In this example, our first-stage decision (the here-and-now decision) is the number of each resource to buy, or allocate. The second-stage (recourse) decision is the number of cloud-compute (or storage) to buy (or allocate) in case of insufficient availability. Our goal is to minimize the operational cost of the server (or storage, or both) farm.
Problem notation
Let \(x\) denote the number of resources to buy/allocate. We suppose thate there are three resources here. Each resource has an installation/allocation cost, \(c,\) and has a space/power requirement \(s.\) The total space available is \(S\) and the total budget is \(B.\)

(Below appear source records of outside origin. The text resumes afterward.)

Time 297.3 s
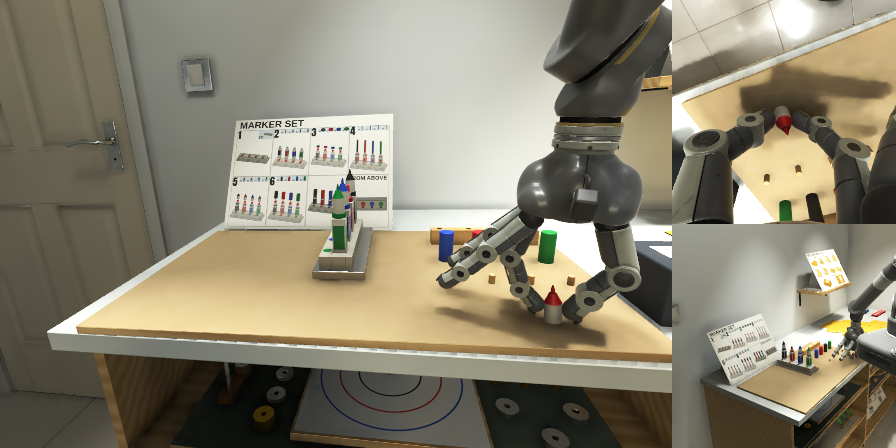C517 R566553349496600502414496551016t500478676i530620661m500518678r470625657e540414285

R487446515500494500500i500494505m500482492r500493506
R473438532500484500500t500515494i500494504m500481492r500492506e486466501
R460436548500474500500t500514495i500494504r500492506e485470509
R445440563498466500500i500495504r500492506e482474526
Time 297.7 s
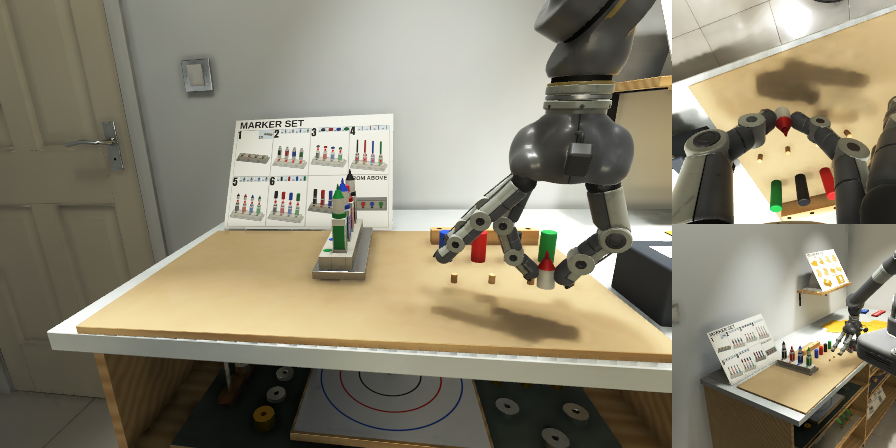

Our goal is to minimize the total operational cost of the server farm, which can be written as
\[\begin{align*}
\textrm{minimize} & \,\, c^{\top}x + \mathrm{E}\left[Q(x;\xi)\right], \\
\textrm{subject to} & \,\, s^{\top}x \le S,\\
& \,\, c^{\top}x \le B,\\
& \,\, x \ge 0,
\end{align*}\] where \(Q(x;\xi)\) is the optimal value of the second-stage problem \[\begin{align*}
\min_{y\ge0} & \,\,r^{\top}y\\
\textrm{s.t.} & \,\,x + y \ge d(\xi).\\
\end{align*}\] where \(r\) is the resource cost, and the demands \(d(\xi)\) are supposed Gaussian, with known means and variances.
SAA method
To solve the problem above, we will implement a technique called sample average approximation (SAA). This method involves generating a large number \(K\) of potential realizations (scenarios) of the random variable through Monte Carlo sampling and treating each realization as an individual sub-problem. This means that instead of just having one set of second-stage variables, we will have \(K\) variables and the expectation of our second-stage value is the average value over the realizations. With this, our formulation changes to,
\[\begin{align*}
\textrm{minimize} & \,\, c^{\top}x +\frac{1}{K}\sum_{k=1}^K Q_k(x;\xi), \\
\textrm{subject to} & \,\, s^{\top}x \le S,\\
& \,\, c^{\top}x \le B,\\
& \,\, x \ge 0,
\end{align*}\] where \(Q_k(x;\xi)\) is the optimal value of the second-stage problem \[\begin{align*}
\min_{y\ge0} & \,\,r^{\top}y_k\\
\textrm{s.t.} & \,\,x + y_k \ge d(\xi_k).\\
\end{align*}\]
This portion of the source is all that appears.